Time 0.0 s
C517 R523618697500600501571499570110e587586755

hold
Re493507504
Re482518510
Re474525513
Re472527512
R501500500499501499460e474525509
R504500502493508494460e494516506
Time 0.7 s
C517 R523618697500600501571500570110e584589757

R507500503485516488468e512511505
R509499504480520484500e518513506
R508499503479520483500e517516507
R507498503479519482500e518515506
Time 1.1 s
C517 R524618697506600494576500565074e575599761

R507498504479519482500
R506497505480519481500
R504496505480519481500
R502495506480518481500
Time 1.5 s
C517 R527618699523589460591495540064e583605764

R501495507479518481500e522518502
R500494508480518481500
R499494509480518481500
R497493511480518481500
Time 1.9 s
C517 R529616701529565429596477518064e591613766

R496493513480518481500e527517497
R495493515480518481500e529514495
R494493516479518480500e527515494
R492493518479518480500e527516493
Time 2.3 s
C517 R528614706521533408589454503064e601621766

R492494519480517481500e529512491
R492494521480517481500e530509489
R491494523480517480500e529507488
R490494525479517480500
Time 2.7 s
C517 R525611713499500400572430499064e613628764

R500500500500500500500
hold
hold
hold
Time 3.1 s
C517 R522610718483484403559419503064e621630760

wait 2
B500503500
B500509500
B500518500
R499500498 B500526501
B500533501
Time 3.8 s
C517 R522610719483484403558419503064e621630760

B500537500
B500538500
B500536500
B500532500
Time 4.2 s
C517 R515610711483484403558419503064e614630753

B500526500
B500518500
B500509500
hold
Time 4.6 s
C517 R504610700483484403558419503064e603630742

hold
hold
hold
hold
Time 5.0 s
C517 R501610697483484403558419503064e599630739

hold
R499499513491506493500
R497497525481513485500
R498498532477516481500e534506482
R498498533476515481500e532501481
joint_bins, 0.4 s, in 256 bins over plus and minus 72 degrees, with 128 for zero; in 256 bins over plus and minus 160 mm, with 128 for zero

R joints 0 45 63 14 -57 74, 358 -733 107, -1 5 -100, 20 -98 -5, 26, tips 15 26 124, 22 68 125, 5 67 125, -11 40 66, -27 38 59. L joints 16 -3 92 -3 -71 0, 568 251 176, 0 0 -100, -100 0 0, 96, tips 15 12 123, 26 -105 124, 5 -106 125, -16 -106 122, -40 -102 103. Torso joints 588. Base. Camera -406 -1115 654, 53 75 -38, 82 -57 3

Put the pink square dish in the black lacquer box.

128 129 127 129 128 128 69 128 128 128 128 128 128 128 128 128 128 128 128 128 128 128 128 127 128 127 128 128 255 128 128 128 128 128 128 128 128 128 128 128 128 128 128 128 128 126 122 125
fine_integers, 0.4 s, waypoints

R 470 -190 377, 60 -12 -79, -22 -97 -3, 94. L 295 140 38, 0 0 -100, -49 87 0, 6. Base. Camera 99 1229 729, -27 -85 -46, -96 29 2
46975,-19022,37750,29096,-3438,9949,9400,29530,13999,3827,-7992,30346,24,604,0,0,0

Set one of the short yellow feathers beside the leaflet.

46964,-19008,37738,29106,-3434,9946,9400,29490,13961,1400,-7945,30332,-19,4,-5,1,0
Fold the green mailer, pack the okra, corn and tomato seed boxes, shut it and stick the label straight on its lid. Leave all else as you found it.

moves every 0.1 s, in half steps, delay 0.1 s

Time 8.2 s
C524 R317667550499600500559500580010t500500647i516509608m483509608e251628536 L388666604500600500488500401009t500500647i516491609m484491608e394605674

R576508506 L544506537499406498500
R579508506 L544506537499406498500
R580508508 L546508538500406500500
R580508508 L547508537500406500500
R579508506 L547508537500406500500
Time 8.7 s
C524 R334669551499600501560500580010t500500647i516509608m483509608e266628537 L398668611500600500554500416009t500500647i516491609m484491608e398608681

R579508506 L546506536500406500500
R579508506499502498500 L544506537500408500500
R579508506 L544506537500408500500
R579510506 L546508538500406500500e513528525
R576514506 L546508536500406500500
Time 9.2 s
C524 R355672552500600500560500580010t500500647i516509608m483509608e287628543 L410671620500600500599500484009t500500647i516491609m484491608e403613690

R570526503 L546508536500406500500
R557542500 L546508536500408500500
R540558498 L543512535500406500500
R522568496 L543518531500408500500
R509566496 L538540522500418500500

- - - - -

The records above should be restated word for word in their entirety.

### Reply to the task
Time 0.0 s
C517 R523618697500600501571499570110e587586755

hold
Re493507504
Re482518510
Re474525513
Re472527512
R501500500499501499460e474525509
R504500502493508494460e494516506
Time 0.7 s
C517 R523618697500600501571500570110e584589757

R507500503485516488468e512511505
R509499504480520484500e518513506
R508499503479520483500e517516507
R507498503479519482500e518515506
Time 1.1 s
C517 R524618697506600494576500565074e575599761

R507498504479519482500
R506497505480519481500
R504496505480519481500
R502495506480518481500
Time 1.5 s
C517 R527618699523589460591495540064e583605764

R501495507479518481500e522518502
R500494508480518481500
R499494509480518481500
R497493511480518481500
Time 1.9 s
C517 R529616701529565429596477518064e591613766

R496493513480518481500e527517497
R495493515480518481500e529514495
R494493516479518480500e527515494
R492493518479518480500e527516493
Time 2.3 s
C517 R528614706521533408589454503064e601621766

R492494519480517481500e529512491
R492494521480517481500e530509489
R491494523480517480500e529507488
R490494525479517480500
Time 2.7 s
C517 R525611713499500400572430499064e613628764

R500500500500500500500
hold
hold
hold
Time 3.1 s
C517 R522610718483484403559419503064e621630760

wait 2
B500503500
B500509500
B500518500
R499500498 B500526501
B500533501
Time 3.8 s
C517 R522610719483484403558419503064e621630760

B500537500
B500538500
B500536500
B500532500
Time 4.2 s
C517 R515610711483484403558419503064e614630753

B500526500
B500518500
B500509500
hold
Time 4.6 s
C517 R504610700483484403558419503064e603630742

hold
hold
hold
hold
Time 5.0 s
C517 R501610697483484403558419503064e599630739

hold
R499499513491506493500
R497497525481513485500
R498498532477516481500e534506482
R498498533476515481500e532501481
joint_bins, 0.4 s, in 256 bins over plus and minus 72 degrees, with 128 for zero; in 256 bins over plus and minus 160 mm, with 128 for zero

R joints 0 45 63 14 -57 74, 358 -733 107, -1 5 -100, 20 -98 -5, 26, tips 15 26 124, 22 68 125, 5 67 125, -11 40 66, -27 38 59. L joints 16 -3 92 -3 -71 0, 568 251 176, 0 0 -100, -100 0 0, 96, tips 15 12 123, 26 -105 124, 5 -106 125, -16 -106 122, -40 -102 103. Torso joints 588. Base. Camera -406 -1115 654, 53 75 -38, 82 -57 3

Put the pink square dish in the black lacquer box.

128 129 127 129 128 128 69 128 128 128 128 128 128 128 128 128 128 128 128 128 128 128 128 127 128 127 128 128 255 128 128 128 128 128 128 128 128 128 128 128 128 128 128 128 128 126 122 125
fine_integers, 0.4 s, waypoints

R 470 -190 377, 60 -12 -79, -22 -97 -3, 94. L 295 140 38, 0 0 -100, -49 87 0, 6. Base. Camera 99 1229 729, -27 -85 -46, -96 29 2
46975,-19022,37750,29096,-3438,9949,9400,29530,13999,3827,-7992,30346,24,604,0,0,0

Set one of the short yellow feathers beside the leaflet.

46964,-19008,37738,29106,-3434,9946,9400,29490,13961,1400,-7945,30332,-19,4,-5,1,0
Fold the green mailer, pack the okra, corn and tomato seed boxes, shut it and stick the label straight on its lid. Leave all else as you found it.

moves every 0.1 s, in half steps, delay 0.1 s

Time 8.2 s
C524 R317667550499600500559500580010t500500647i516509608m483509608e251628536 L388666604500600500488500401009t500500647i516491609m484491608e394605674

R576508506 L544506537499406498500
R579508506 L544506537499406498500
R580508508 L546508538500406500500
R580508508 L547508537500406500500
R579508506 L547508537500406500500
Time 8.7 s
C524 R334669551499600501560500580010t500500647i516509608m483509608e266628537 L398668611500600500554500416009t500500647i516491609m484491608e398608681

R579508506 L546506536500406500500
R579508506499502498500 L544506537500408500500
R579508506 L544506537500408500500
R579510506 L546508538500406500500e513528525
R576514506 L546508536500406500500
Time 9.2 s
C524 R355672552500600500560500580010t500500647i516509608m483509608e287628543 L410671620500600500599500484009t500500647i516491609m484491608e403613690

R570526503 L546508536500406500500
R557542500 L546508536500408500500
R540558498 L543512535500406500500
R522568496 L543518531500408500500
R509566496 L538540522500418500500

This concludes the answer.